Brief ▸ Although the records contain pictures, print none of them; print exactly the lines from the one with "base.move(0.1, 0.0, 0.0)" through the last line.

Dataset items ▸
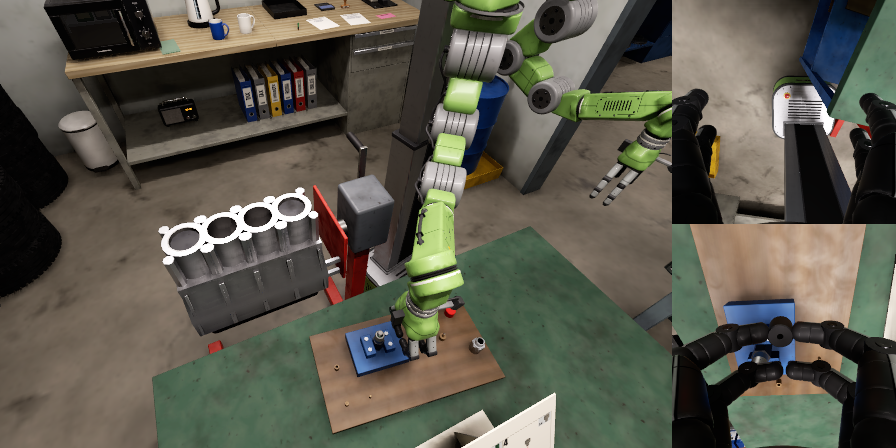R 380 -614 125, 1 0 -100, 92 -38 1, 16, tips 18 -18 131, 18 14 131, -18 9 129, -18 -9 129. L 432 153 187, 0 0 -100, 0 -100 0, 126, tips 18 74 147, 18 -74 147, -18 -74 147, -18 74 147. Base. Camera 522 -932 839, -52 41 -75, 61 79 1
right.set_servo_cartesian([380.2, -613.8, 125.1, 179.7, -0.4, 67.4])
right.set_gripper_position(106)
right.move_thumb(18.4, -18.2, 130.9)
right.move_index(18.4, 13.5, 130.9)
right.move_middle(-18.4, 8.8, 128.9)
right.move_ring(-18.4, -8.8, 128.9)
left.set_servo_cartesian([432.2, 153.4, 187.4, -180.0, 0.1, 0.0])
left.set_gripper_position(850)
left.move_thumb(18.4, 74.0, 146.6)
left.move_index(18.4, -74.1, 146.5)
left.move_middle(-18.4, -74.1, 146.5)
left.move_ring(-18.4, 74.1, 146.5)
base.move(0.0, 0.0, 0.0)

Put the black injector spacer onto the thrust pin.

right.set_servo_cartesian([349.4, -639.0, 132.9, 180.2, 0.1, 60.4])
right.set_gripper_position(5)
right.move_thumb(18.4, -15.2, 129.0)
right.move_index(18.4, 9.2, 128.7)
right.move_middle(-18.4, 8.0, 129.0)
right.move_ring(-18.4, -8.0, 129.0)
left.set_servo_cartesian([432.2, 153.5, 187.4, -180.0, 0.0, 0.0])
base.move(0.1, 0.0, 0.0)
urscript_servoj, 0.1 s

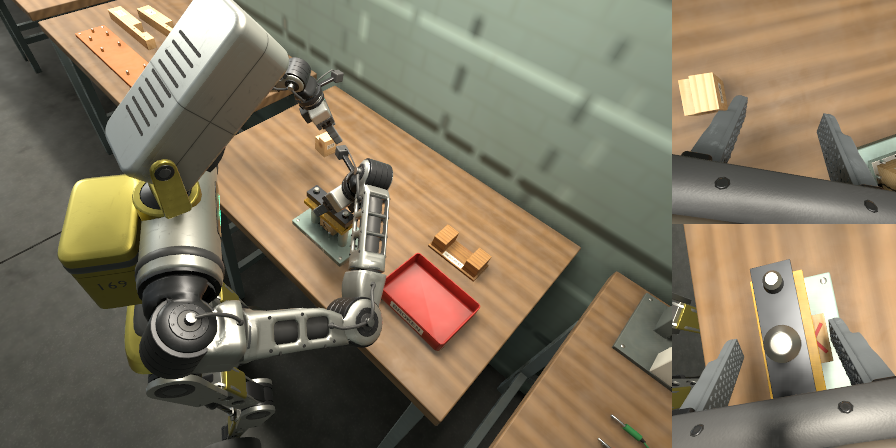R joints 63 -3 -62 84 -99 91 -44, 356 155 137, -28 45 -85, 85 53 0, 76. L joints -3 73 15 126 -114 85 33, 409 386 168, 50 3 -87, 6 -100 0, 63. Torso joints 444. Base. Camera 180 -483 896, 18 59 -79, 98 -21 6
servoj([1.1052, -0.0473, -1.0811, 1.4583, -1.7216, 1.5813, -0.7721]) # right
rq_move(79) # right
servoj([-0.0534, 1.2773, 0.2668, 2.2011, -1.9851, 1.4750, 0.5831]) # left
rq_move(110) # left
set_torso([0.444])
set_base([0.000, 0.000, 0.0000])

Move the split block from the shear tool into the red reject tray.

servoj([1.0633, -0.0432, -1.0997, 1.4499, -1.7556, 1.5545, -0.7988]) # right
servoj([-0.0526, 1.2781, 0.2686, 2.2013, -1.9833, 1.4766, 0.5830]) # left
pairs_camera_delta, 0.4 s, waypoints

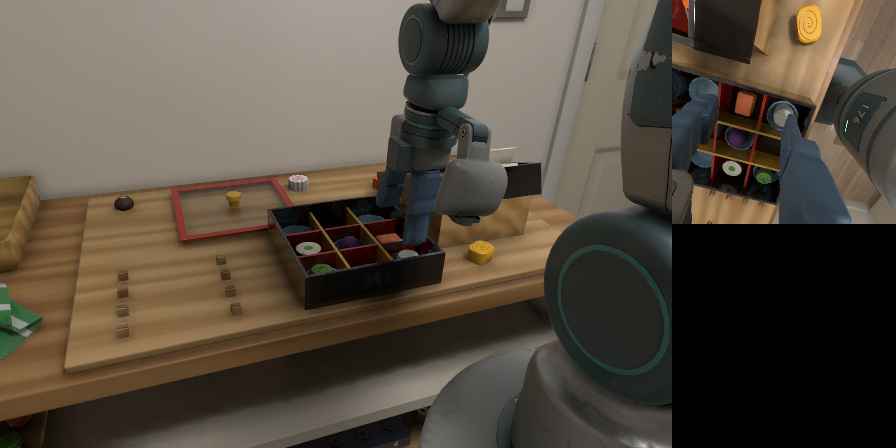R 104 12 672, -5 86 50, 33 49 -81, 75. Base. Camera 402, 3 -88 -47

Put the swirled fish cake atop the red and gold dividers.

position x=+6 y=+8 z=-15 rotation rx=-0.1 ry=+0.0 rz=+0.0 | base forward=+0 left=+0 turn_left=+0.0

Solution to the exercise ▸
base.move(0.1, 0.0, 0.0)
urscript_servoj, 0.1 s

R joints 63 -3 -62 84 -99 91 -44, 356 155 137, -28 45 -85, 85 53 0, 76. L joints -3 73 15 126 -114 85 33, 409 386 168, 50 3 -87, 6 -100 0, 63. Torso joints 444. Base. Camera 180 -483 896, 18 59 -79, 98 -21 6
servoj([1.1052, -0.0473, -1.0811, 1.4583, -1.7216, 1.5813, -0.7721]) # right
rq_move(79) # right
servoj([-0.0534, 1.2773, 0.2668, 2.2011, -1.9851, 1.4750, 0.5831]) # left
rq_move(110) # left
set_torso([0.444])
set_base([0.000, 0.000, 0.0000])

Move the split block from the shear tool into the red reject tray.

servoj([1.0633, -0.0432, -1.0997, 1.4499, -1.7556, 1.5545, -0.7988]) # right
servoj([-0.0526, 1.2781, 0.2686, 2.2013, -1.9833, 1.4766, 0.5830]) # left
pairs_camera_delta, 0.4 s, waypoints

R 104 12 672, -5 86 50, 33 49 -81, 75. Base. Camera 402, 3 -88 -47

Put the swirled fish cake atop the red and gold dividers.

position x=+6 y=+8 z=-15 rotation rx=-0.1 ry=+0.0 rz=+0.0 | base forward=+0 left=+0 turn_left=+0.0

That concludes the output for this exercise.